JS: Only because of failing to apply the different mental approach to the game and knowing when to execute that skill and when to hold back. There is no difference in skills. The timing of when they are playing certain shot needs to improve. They got the shots obviously because they do it in one-day cricket but they do not pick the right time to do that in Tests. That is for the difference in mental approach.
NM: Would you like to be in the selection panel?
JS: I am going to have a chat with the selectors and the Board members and see what they think. But I would like to play a part in the selection panel.
…but you still do not know the players
JS: In the beginning I would be glad to sit there in the selection panel and listen to everything the selectors discuss. I would put my requirements and hope that they will give me the team according to that.
NM: How important will your relationship be with the administration and the media for getting desired success?
JS: It is really important. We got to understand that we are all on the same boat. Our goal is the same and that is the progression of Bangladesh cricket. If we want to go forward we all need to work together. If we fight each other and not go in the same direction then it is going to be really hard for the coach to have success. So I am looking forward to a good working relationship with everyone in administration and media.

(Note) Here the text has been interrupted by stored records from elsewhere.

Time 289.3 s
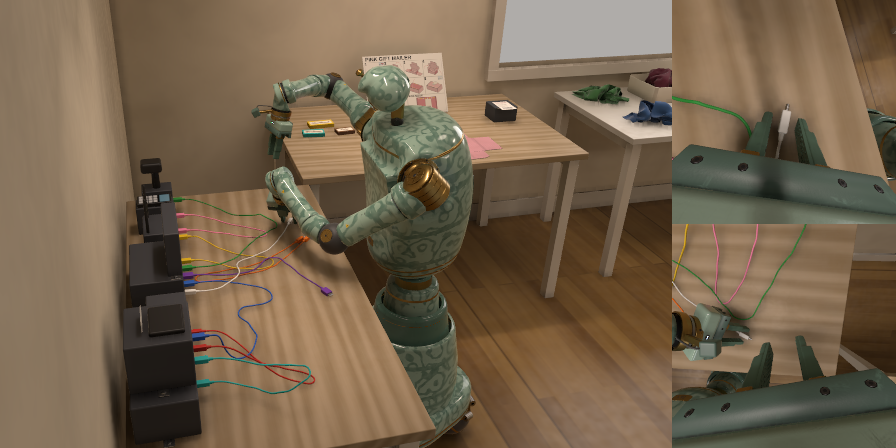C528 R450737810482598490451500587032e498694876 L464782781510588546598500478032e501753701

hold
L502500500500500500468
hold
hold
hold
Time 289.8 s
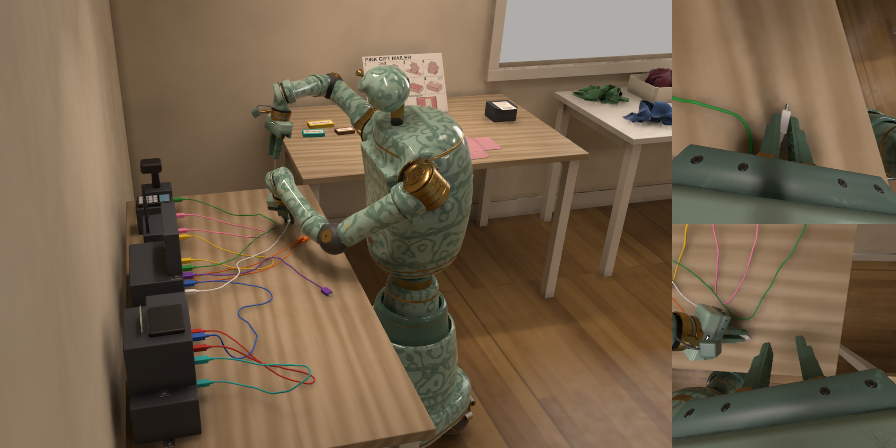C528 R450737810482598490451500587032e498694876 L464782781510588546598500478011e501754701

NM: Are you going to do homework on Bangladeshi players before you come back to take full charge of the national team?
JS: I will come back probably in the third week of November. In the meantime I got to put together a program for the lead up to the New Zealand tour. I think I will get the National players in the camp for around 15 days. So my job would be to come back with a complete training schedule. Beside that I am taking a lot of video footages of the Bangladeshi players. I will analyze those. I will get the opposition’s footage as well. I will try to find their strong and weak points.
NM: In two years where do you want to see Bangladesh cricket?

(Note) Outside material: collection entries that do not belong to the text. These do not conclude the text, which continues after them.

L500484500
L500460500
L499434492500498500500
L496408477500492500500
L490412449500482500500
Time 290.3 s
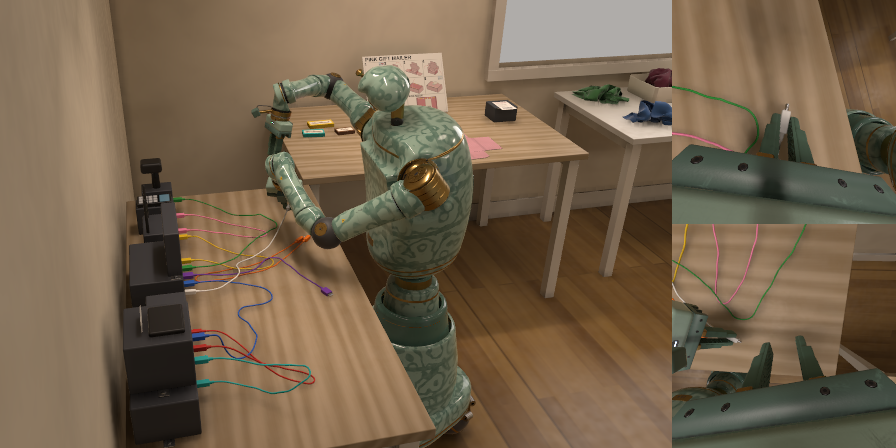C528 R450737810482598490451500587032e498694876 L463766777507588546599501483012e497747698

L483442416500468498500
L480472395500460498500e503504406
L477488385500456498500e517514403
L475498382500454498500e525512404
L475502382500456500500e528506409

JS: I want to see that our performance is improving all the time and moving up the rankings. It does not mean that my aim is to take Bangladesh to number two or number three position in the ranking. My philosophy is very simple. Daily improvement is my aim. We want to do better from what we did in the last match. I think we will definitely be a much improved team in two years. How improved? Well, time will tell.

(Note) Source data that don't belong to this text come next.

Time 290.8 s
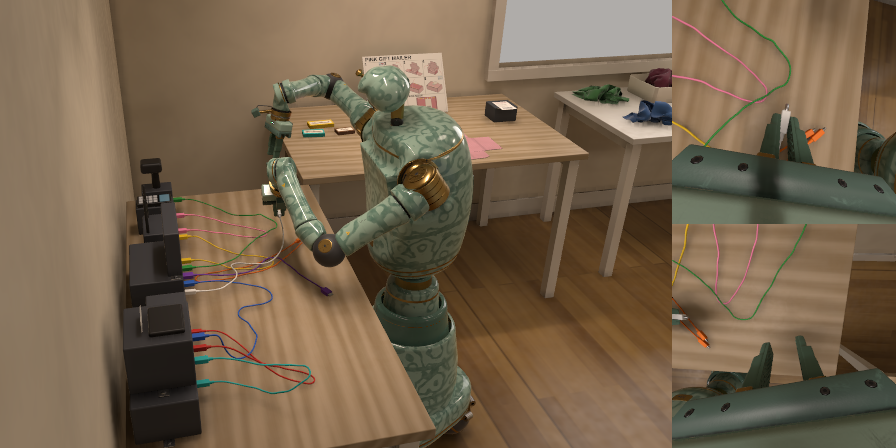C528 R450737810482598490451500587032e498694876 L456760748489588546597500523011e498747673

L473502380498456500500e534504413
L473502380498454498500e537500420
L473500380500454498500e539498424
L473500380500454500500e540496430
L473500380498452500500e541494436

NM: Now, on your career as a player. Shane Warne has bracketed you in the list of the 50 greatest cricketers he has ever seen. How do you feel about that?
JS: I played with Shane and against Shane. He has obviously seen a lot of good cricketers. I feel honored that Shane has put me in that bracket. In fact some people get a bit of humor out of it because I have never played Test cricket. But at the same time a lot of people respect the fact that I was a reasonable batsman, a reasonable fielder. Although I must admit that I may been a little bit overrated in Shane’s estimations. That is my humble assessment.
NM: You are considered as one of the best batsmen never to have appeared in the famous Baggy Green cap in Tests. How do you see that?
JS: I am obviously disappointed that I did not get the opportunity to bat in Test Cricket. David Boon, Dean Jones, Mark Waugh, Steve Waugh, Allan Border—all great cricketers for Australia were there ahead of me. I consider myself a little bit unlucky that those all great batmen were around in my era. I got a couple of opportunities though but did not probably take them when I could have. You got to take your opportunity when it comes. That is what I am asking the Bangladeshi batsmen to do (laughs).
NM: At the end of your playing career why did you get interested in coaching?
JS: Even during my playing career I was really interested in improving the players around me. That was something in-built in my leadership skills and that sort of directed me that way to help bring other people underneath me through. As the captain of South Australia that was really my job to bring the players through and teach them how to bat, how to bowl, how to field. I had been acting as a coach while I was the captain. So it is a natural progression for me to become a coach after ending my playing careers.